Insuficiência Cardíaca

O que é?

A Insuficiência Cardíaca (IC) é uma síndrome clínica complexa na qual o coração, por ter a sua estrutura ou função comprometida, se torna incapaz de bombear sangue em quantidade suficiente para satisfazer as necessidades metabólicas do corpo. Isto não significa que o coração para, mas que funciona de forma ineficiente, o que pode levar a uma acumulação de fluidos (congestão) nos pulmões e outras partes do corpo, e a um inadequado fornecimento de sangue aos tecidos. Distingue-se entre IC com fração de ejeção reduzida (ICFEr), em que o coração contrai mal, e IC com fração de ejeção preservada (ICFEp), em que o coração contrai bem mas não relaxa adequadamente.

Sintomas

Os sintomas cardinais resultam da congestão e do baixo débito cardíaco. Incluem falta de ar (dispneia), inicialmente com esforços e depois em repouso ou ao deitar-se; cansaço extremo e fraqueza; e inchaço (edema) nos tornozelos, pernas e abdómen devido à retenção de líquidos. Outros sintomas podem ser tosse persistente (especialmente à noite), aumento de peso rápido, perda de apetite e palpitações.

Causas

A IC é geralmente o resultado final de outras doenças que lesaram o coração. As causas mais comuns são a doença arterial coronária e o enfarte agudo do miocárdio prévio (que deixa uma cicatriz no coração).
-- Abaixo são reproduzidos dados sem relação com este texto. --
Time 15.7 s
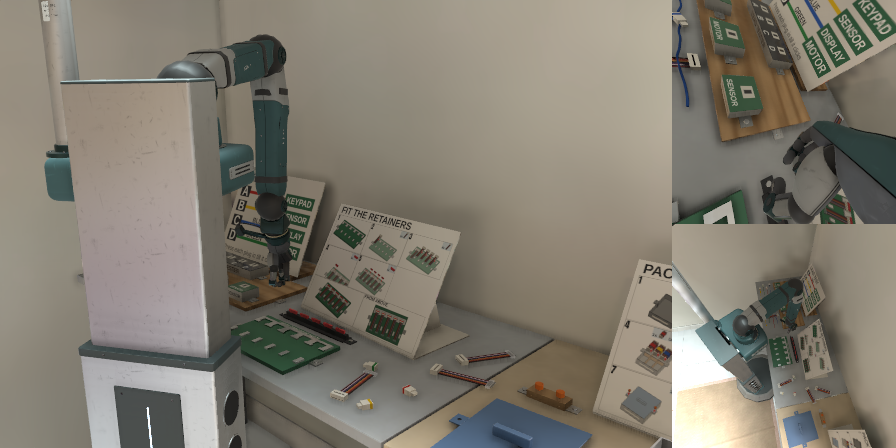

Outras causas importantes são a hipertensão arterial de longa data, doenças das válvulas cardíacas (como estenose aórtica), arritmias crónicas (como a fibrilhação auricular) e doenças do próprio músculo cardíaco (cardiomiopatias), que podem ser de origem genética, tóxica (álcool) ou viral.

Como Prevenir?

A melhor forma de prevenir a insuficiência cardíaca é prevenir e tratar agressivamente as condições que a causam. Isto implica um controlo rigoroso da tensão arterial, do colesterol e da diabetes; não fumar; adotar uma dieta saudável e praticar exercício físico; moderar o consumo de álcool; e tratar atempadamente problemas como doenças das válvulas ou arritmias para evitar a sobrecarga crónica do coração.

Diagnóstico

O diagnóstico baseia-se na combinação de sintomas e sinais clínicos com exames complementares. As análises ao sangue são cruciais, especialmente a medição dos peptídeos natriuréticos (BNP ou NT-proBNP), que se elevam quando o coração está sob stress. O eletrocardiograma e o raio-X ao tórax dão informações iniciais. O ecocardiograma é o exame mais importante, pois permite avaliar a estrutura, a função das válvulas e a força de contração do coração (fração de ejeção), confirmando o diagnóstico e ajudando a determinar o tipo de IC.

Tratamento

Embora não haja cura, o tratamento melhorou drasticamente a qualidade e a esperança de vida. A base do tratamento é um conjunto de fármacos que provaram reduzir a mortalidade, incluindo beta-bloqueadores, inibidores do sistema renina-angiotensina-aldosterona (IECAs/ARAs/ARNIs) e inibidores da SGLT2. Os diuréticos são usados para aliviar a congestão. Alterações no estilo de vida, como a restrição de sal e a reabilitação cardíaca, são essenciais. Em casos selecionados, podem ser implantados dispositivos como pacemakers de ressincronização ou cardioversores-desfibrilhadores (CDI). O transplante cardíaco é a opção final para casos muito avançados.